We are performing human genomic research in four primary domains:

    1. Delineation of genomic variation and genome biology
    2. Discovery of genes that can contribute to human disease when altered
    3. Functional characterization of genetic mutations and therapeutic targeting
    4. Translation of genomics technologies into new genetic diagnostic methods

Priority Projects

  1. An atlas of structural variation across global populations. Structural variants (SVs) are large genomic alterations (>50 nucleotides) that represent a major driver of diversity between all human genomes and are an important component of human disease etiology. Our team is developing an extensive SV atlas across global populations in the genome aggregation database (gnomAD) initiative and new metrics to define genomic regions that are intolerant to changes in gene dosage – or dosage sensitivity. The gnomAD SV resource currently consists of >130,000 whole genome and >650,000 whole exome sequenced individuals. The lab has developed and implemented new analytic pipelines to capture structural variants from whole exome (GATK-gCNV) and genome (GATK-SV) sequencing to establish highly sensitive and specific methods to capture SVs. Our methods have uncovered entirely new classes of recurrent complex rearrangements of the human genome, including examples of localized chromosome shattering that resolve to a nearly balanced state in the human germline – known as ‘chromothripsis’. These methods and the SV reference resource is publicly accessible in the gnomAD browser (Collins et al., 2020, Nature).
  2. Genomic studies of the Developmental Continuum. How genetic changes contribute to stillbirth and spontaneous pregnancy loss has not been studied at scale.

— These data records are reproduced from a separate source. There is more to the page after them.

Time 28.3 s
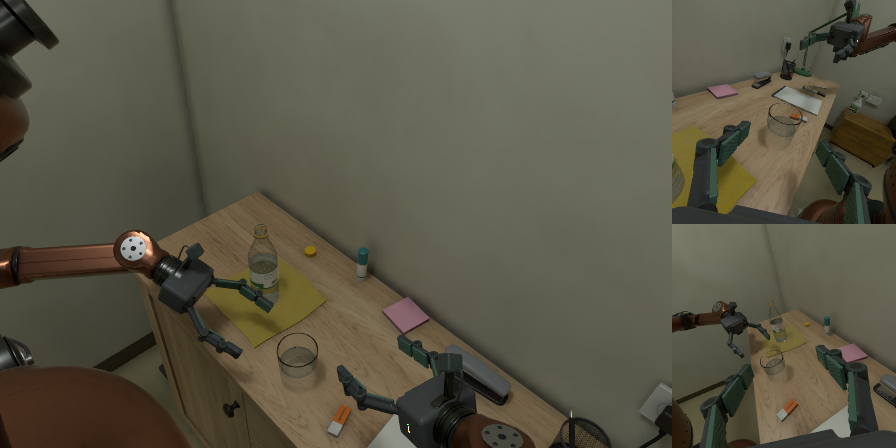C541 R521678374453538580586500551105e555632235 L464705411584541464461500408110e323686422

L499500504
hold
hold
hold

We are performing genome sequencing of families who have experienced stillbirth to dissect the genetic underpinnings of pregnancy loss, elucidate genetic variation intolerant to post-natal life, and model such variations in animals. Furthermore, we are interested in dissecting the genetic contribution of structural anomalies in pregnancy and at birth to gain insight into the prenatal presentation of diseases. All the data collected will be shared in a federated database for prenatal sequencing and phenotype data in an unprecedented effort to improve clinical care and research efforts in prenatal medicine.

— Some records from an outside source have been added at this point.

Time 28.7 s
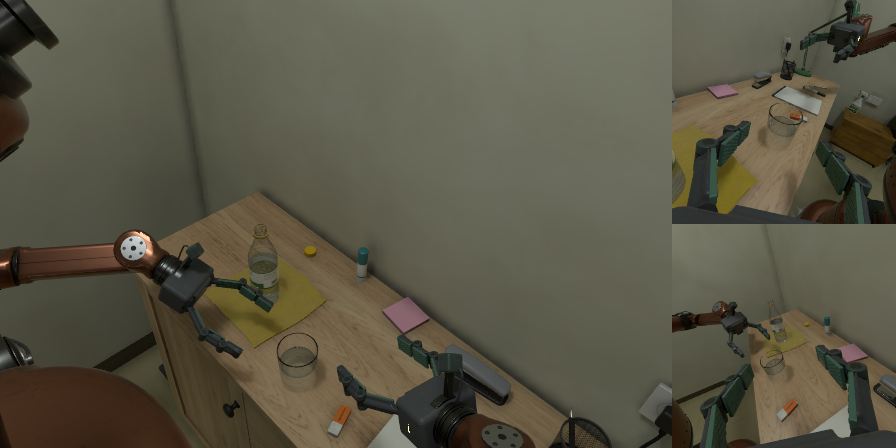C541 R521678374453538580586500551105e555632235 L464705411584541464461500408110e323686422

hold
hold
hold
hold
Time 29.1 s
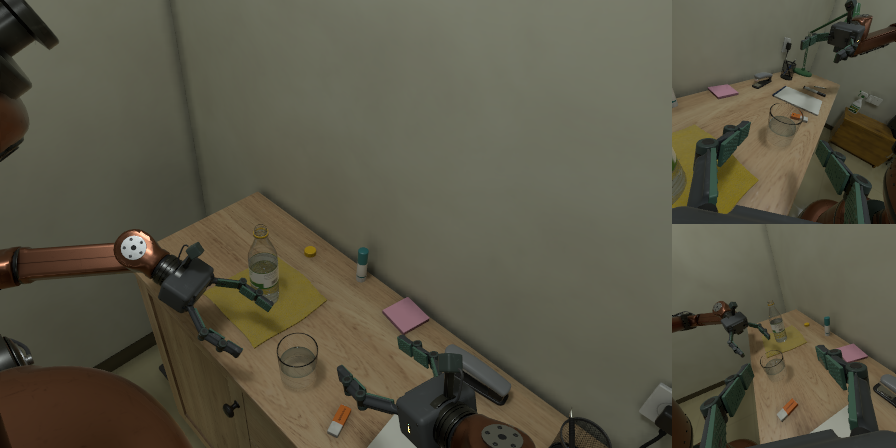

  3. Functional modeling of genomic variation in human disease. The Talkowski lab has a long-standing interest in the molecular basis of neuropsychiatric and neurodevelopmental disorders. We use iPSC-derived neuronal cells to measure the effects of disease-associated mutations on early neurodevelopment across different types of neural cells and developmental timepoints. We are actively studying autism, Prader-Willi syndrome (PWS), and cohesinopathies, and a rare and fully lethal Mendelian disorder indigenous to the Philippines – X-linked dystonia parkinsonism (XDP). In one exemplar that has advanced to translational implications, we have identified a potential driver locus responsible for the phenotypes observed in PWS and created a series of methods to deliver a noncoding RNA back to neuronal cells to rescue synaptic deficits observed. In another, XDP, we have identified a causal mobile element insertion (an SVA) that disrupts normal splicing of the TAF1 gene and can be ameliorated with antisense oligonucleotide (ASO) therapies. We are actively pursuing similar studies for all human reciprocal genomic disorders (RGDs) such as 16p11.2, 22q11.2, and many others, as well as a compendium of 48 genes associated with chromatin modification, transcriptional regulation, and synaptic function in autism.

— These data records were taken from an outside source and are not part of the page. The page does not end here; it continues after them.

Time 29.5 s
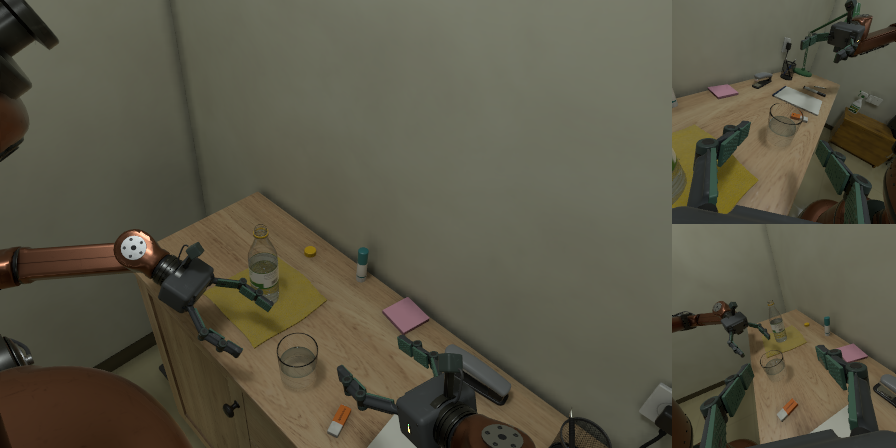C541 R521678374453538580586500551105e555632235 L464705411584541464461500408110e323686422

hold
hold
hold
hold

  4. The All of Us Research Program (AoU). AoU is a bold NIH initiative to build a biomedical research resource with clinical, survey, and genetic data from a diverse group of participants in the United States. The Talkowski Lab is applying our GATK-SV pipeline to generate structural variant (SV) calls that will be made widely available to researchers registered with AoU. The pilot SV call set of 11,390 samples will be released in early 2023, and the program aims to scale to 1 million samples over time. Our team also co-leads the analyses of long-read genome sequencing in AoU, including the analyses of 10,000 long-read genome sequenced individuals in AoU. These data will be an invaluable resource for population genetics, disease-association studies, and diagnostic screening because of the availability of individual genotypes and matched phenotypic information.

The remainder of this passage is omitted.